Idiotic girl
The original French title of Fat Girl, Catherine Breillat’s latest gob of snooty Eurotrash, is À Ma Soeur!—“to my sister.” And with an exclamation point, no less. Considering what happens to the sister in the movie, I’d say the dinner conversation at the next Breillat family get-together should be pretty interesting. Forty years ago, low-budget movie meister Roger Corman said that the reason French movies were so popular in the United States was that they showed nudity. When our movies caught up with that, he said, the American fetish for French cinema would dry up overnight. Corman had a point. To regain their lost edge in producing high-tone porn, French filmmakers like Leos Carax (whose Pola X in 1999 boasted five minutes of murky hardcore sex) and Breillat in Romance that same year and now in Fat Girl have had to resort to pushing the outside of the envelope—in other words, making movies dirtier and dirtier.
Are you curious about the plot? The fat girl of the title is pouty Anaïs (Anaïs Reboux), whose older sister Elena (Roxane Mesquida) is slimmer, prettier and randier. On vacation with the family, Elena comes on to Fernando (Libero De Rienzo) at a cafe, invites him over for dinner, then sneaks him into the bedroom she and Anaïs share. They have anal sex (so Elena can remain a virgin) while Anaïs watches. A few nights later Fernando returns, after having given Elena an opal ring he stole from his mother. This turns out to be enough to talk her out of her virginity.
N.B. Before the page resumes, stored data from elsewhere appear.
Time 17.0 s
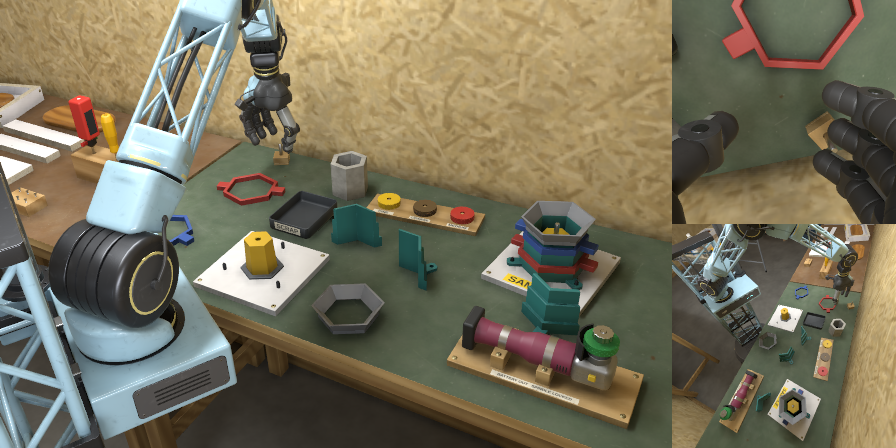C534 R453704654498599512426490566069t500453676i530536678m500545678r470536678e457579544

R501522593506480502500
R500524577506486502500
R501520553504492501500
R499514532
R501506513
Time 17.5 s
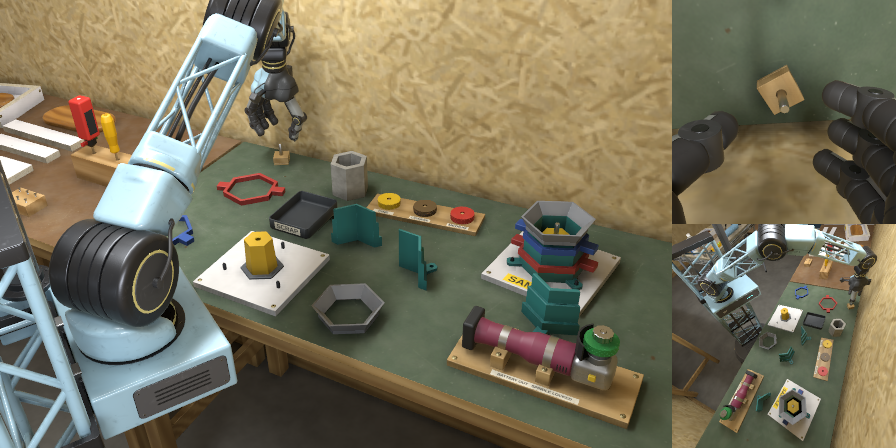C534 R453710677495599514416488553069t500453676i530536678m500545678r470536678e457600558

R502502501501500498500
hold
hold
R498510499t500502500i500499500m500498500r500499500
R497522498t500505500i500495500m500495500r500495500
Then, let’s see, a few more things happen. Anaïs eats incessantly, when she’s not glaring sullenly at her sister or parents or strangers. The girls go to the beach. Fernando’s mother shows up to reclaim her ring. Anaïs, Elena and their mother (Arsinée Khanjian) head home from vacation, and Breillat eats up a lot of footage with shots of their car weaving in and out of freeway traffic. Eventually, as the saying goes, tragedy strikes, in a way that makes no more sense, even on its own terms, than the rest of the film.
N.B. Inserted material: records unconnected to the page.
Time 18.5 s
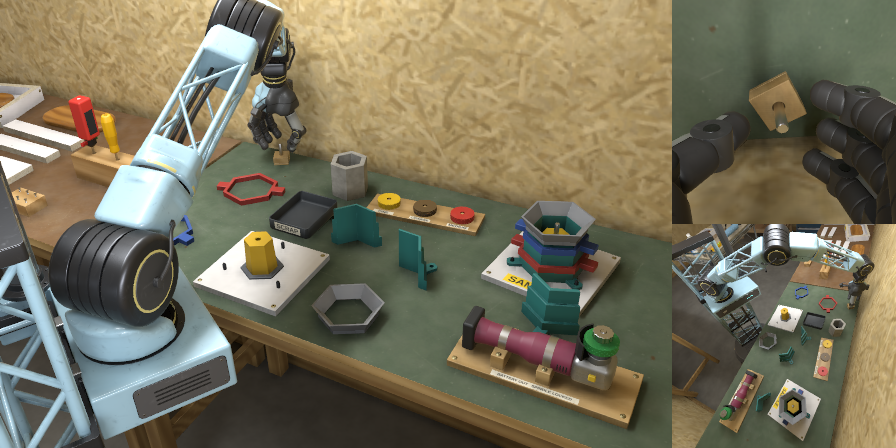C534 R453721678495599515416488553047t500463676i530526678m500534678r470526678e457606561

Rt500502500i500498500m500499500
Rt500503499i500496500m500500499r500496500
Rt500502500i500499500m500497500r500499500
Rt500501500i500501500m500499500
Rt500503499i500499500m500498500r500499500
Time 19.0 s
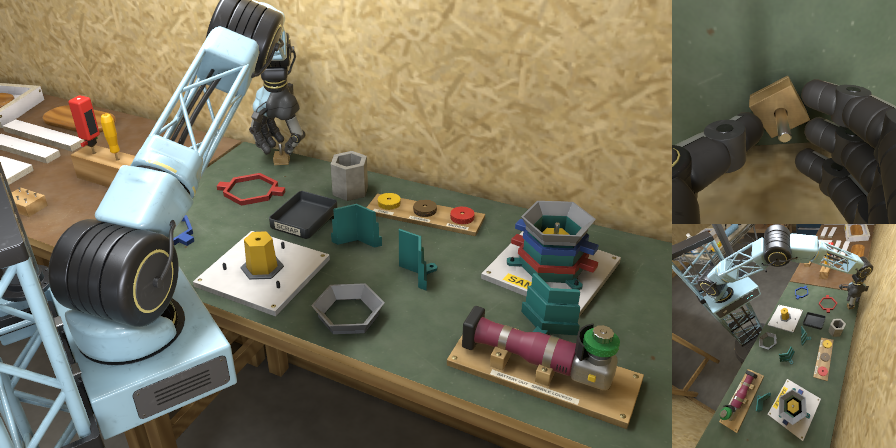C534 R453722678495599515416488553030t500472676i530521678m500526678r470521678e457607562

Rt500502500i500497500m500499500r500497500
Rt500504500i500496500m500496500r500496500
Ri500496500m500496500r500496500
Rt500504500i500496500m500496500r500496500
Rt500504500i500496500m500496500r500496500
Between the scenes of teen-porn that are the film’s main purpose (Elena even leaves the lights on so we can see everything clearly without any pesky nighttime shadows), Breillat indulges the penchant she showed in Romance for pretentious, idiotic dialogue. Anaïs says to Elena: “It’s true, when I hate you then I look at you and I can’t, it’s like hating part of myself. That’s why I loathe you so violently. … ” Elena says to Anaïs: “You have no rights, whereas I have a say in your life. We hate each other because we’re raised as rivals.” In one extended scene the sisters watch a TV show in which a woman is interviewed about “sexual issues” and Brigitte Bardot. “She’s a case, not an issue,” says the interviewer; the woman retorts, “She’s a case, so she is an issue.”(Where do we ever hear such conversations, other than in bad French drama?)
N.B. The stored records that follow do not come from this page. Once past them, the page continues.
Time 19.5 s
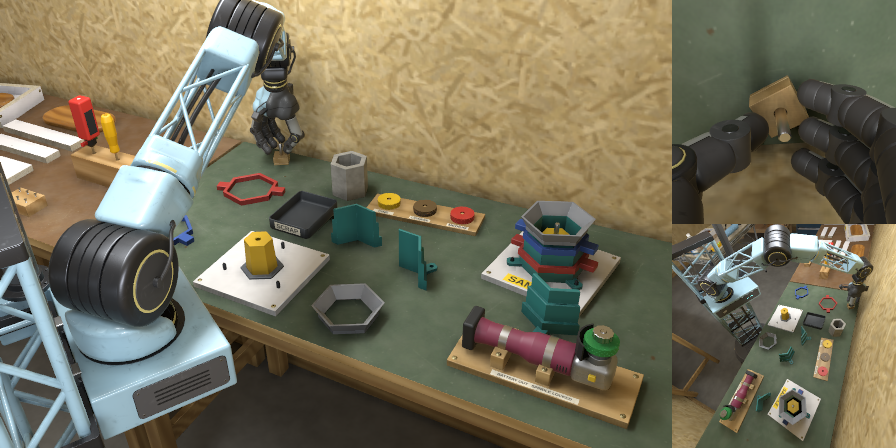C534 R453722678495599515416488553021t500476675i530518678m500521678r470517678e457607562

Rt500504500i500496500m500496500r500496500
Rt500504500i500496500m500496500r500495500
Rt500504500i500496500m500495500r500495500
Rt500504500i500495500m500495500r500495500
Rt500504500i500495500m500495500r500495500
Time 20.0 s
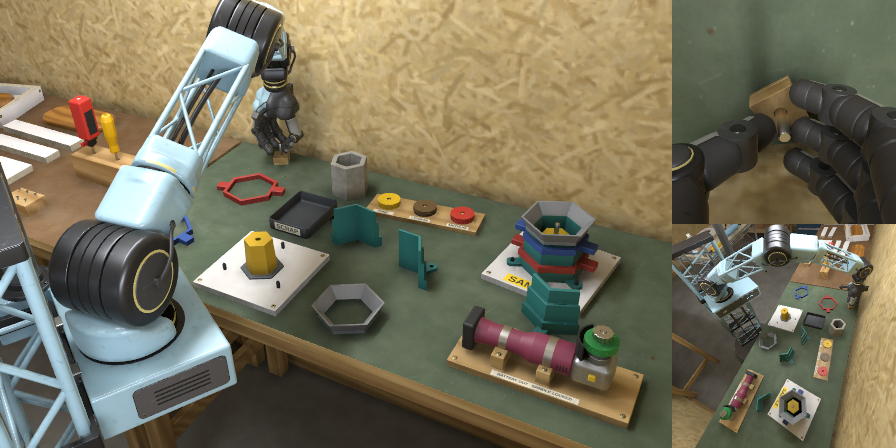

I once acted in a production of Jean-Paul Sartre’s No Exit and complained to a friend of the poor translation that made the dialogue so stilted and phony. She shook her head. “No,” she said, “it’s that bad in French, too.” Catherine Breillat enjoys a certain vogue among trendy American critics exactly because her movies are so explicitly sexual. The reasoning seems to be that it’s a sign of some sort of courage; she must have a serious purpose for showing us all this. “If a movie can disturb me this much,” they think, “it must be saying something important.” That’s why Fat Girl is being sold, and in some quarters received, as a sensitive coming-of-age drama.
But I don’t think many women are going to identify with the adolescent travails of Fat Girl; it’s certainly like no coming of age I’ve ever seen. It’s sex and violence, rape and murder, laced with silly dialogue.
Hey, dirty movies can be fun, everybody knows that. But the fact that the characters are speaking French and mumbling in gaseous pensées doesn’t mean we should kid ourselves about why we’re watching.